Во время обходов Сассолл сталкивается с пациентами, родственниками умирающих, теми, кто болен и хочет умереть, обездвиженными, доведенными до отчаяния клаустрофобическим страхом перед собственным телом, безумными ревнивцами, одиночками, пытающимися покончить с собой, истериками; иногда ему удается дотянуться до них, иногда он понимает, что этого делать не стоит. После ужина он часами принимает пациентов, с которыми работает как психотерапевт. Они переживают кризисы вместе, и это порой перерастает в настоящую муку.

Психолог Дж. М. Карстерс, хотя и пишущий отстраненно как преподаватель, высоко оценивает влияние стресса от таких встреч на человека:

Встреча с другим человеком в отчаянном состоянии заставляет разделить, по крайней мере в воображении, его проблемы: есть ли какой-то смысл в жизни? Есть ли какой-то смысл в том, чтобы остаться в живых?



Полагаю, что это представляется Сассоллу в терминах переживания времени. Возникает элементарная проблема: в чем состоит ценность мгновения?

Время становится эквивалентом моря Конрада, а болезнь эквивалентом бури. Время, которое обещает «мир Божий», может бушевать и разрушать с «невообразимой» яростью. И снова я вынужден использовать метафору для определения субъективного опыта – воздействия страдания на воображение врача, с которым он сталкивается ежедневно и которое не устранить выписанным рецептом.

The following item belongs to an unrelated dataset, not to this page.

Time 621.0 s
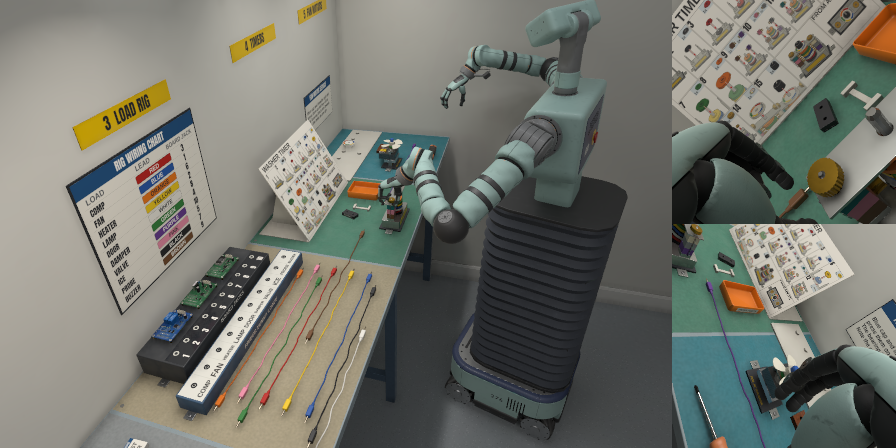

Сассолл берется за все акушерские случаи в своей больнице, присутствует почти при каждых родах. И при большинстве смертей. Он помнит, как много может изменить одно мгновение и насколько необратимым, трагичным бывает дальнейший процесс. В какой-то степени он может вмешаться. Может ускорить его, может замедлить, может «потянуть время». Но не может превратить море в сушу.

Когда пациентам ставят диагноз, они обычно спрашивают: «Сколько мне осталось?», «Сколько времени пройдет, прежде чем?..», «Как долго?». И доктор отвечает, что не может обещать, но… Он может казаться повелителем времени, как мореплаватель иногда кажется повелителем моря. Но оба знают, что это иллюзия.






Врачи осведомлены о смерти, хотя некоторые скрывают метафизику факта, думая только о физиологических стадиях умирания. В человеческом воображении смерть и течение времени неразрывно связаны: каждое мгновение приближает нас к смерти и она измеряется вечностью существования, которое продолжается после нас и без нас.

Это помогает объяснить озабоченность Сассолла временем. Какова ценность мгновения sub specie aeternitatis? Но противостояние страданию важнее. Страдающий оказывается в ловушке мгновения. Столкнувшись с необратимостью событий – столь ужасной для всех, кто к ней не готов, а не готовы все, – его опыт движется по кругу: неспособный поймать время за хвост, он вращается в одном мгновении всю жизнь. Сколько же вмещает в себя мгновение?